Evans and Thomas also taught elementary heat-treating techniques, standard blacksmithing, how to make a hoe, elementary chain saw techniques and more.
The villagers always caught on very quickly and often built on the lessons, Evans said.
“They would look at it and say, ‘Yeah, of course,’” he said. “We learned a lot from them and they learned a lot from us.”
Evans also passed out copies of the blacksmithing curriculum he had developed.
“That was a big hit,” he said. “They loved it.”
While Evans and Thomas were busy sharing ideas with the villagers, Evans’ wife Therese was occupied teaching a process known as drip irrigation.
Drip irrigation involves a long string of hose and a five-gallon bucket.
“You take a five-gallon bucket and you put a nipple on the bottom of the bucket and you hook it up to the hose and string it along your plants and you punch a hole at each plant,” Evans said.
Therese brought seeds from the Moringa Tree, also known as the Miracle Tree, to plant in Bulape. The tree, which looks like a bush, matures in only nine months. The entire tree is edible, Evans said.
The tree will be especially beneficial to the villager’s diets because it is a good source of vitamins, minerals and carbohydrates, Evans said.
In the little free time Evans had, he visited the village’s lone hospital to see the dental department.
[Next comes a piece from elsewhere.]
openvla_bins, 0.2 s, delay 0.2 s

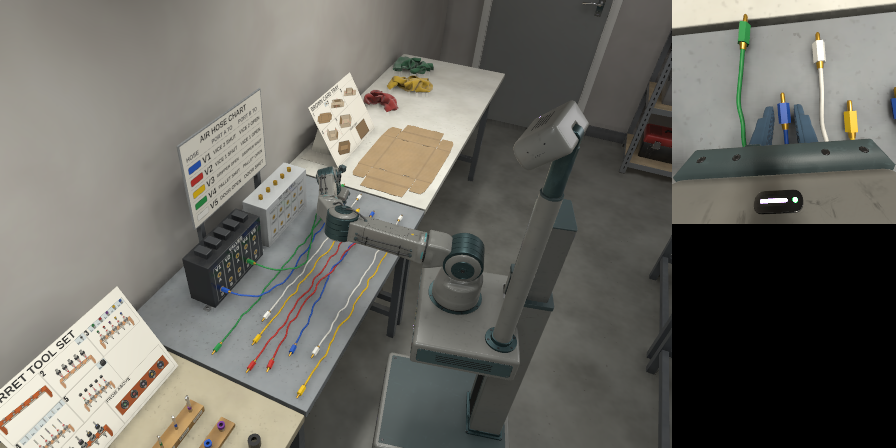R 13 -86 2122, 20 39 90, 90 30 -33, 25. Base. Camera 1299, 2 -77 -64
Much to his surprise, the dental department had only extracted three or four teeth and wired three to four broken jaws last year.
“That was it for the dental department for the whole year,” he said. “If I had gone as a dentist, I would have wasted my time.”
The group returned to the United States on June 26. Evans said it was a great experience and that he would go again given the chance.
“I fell in love with Africa and the African people,” he said.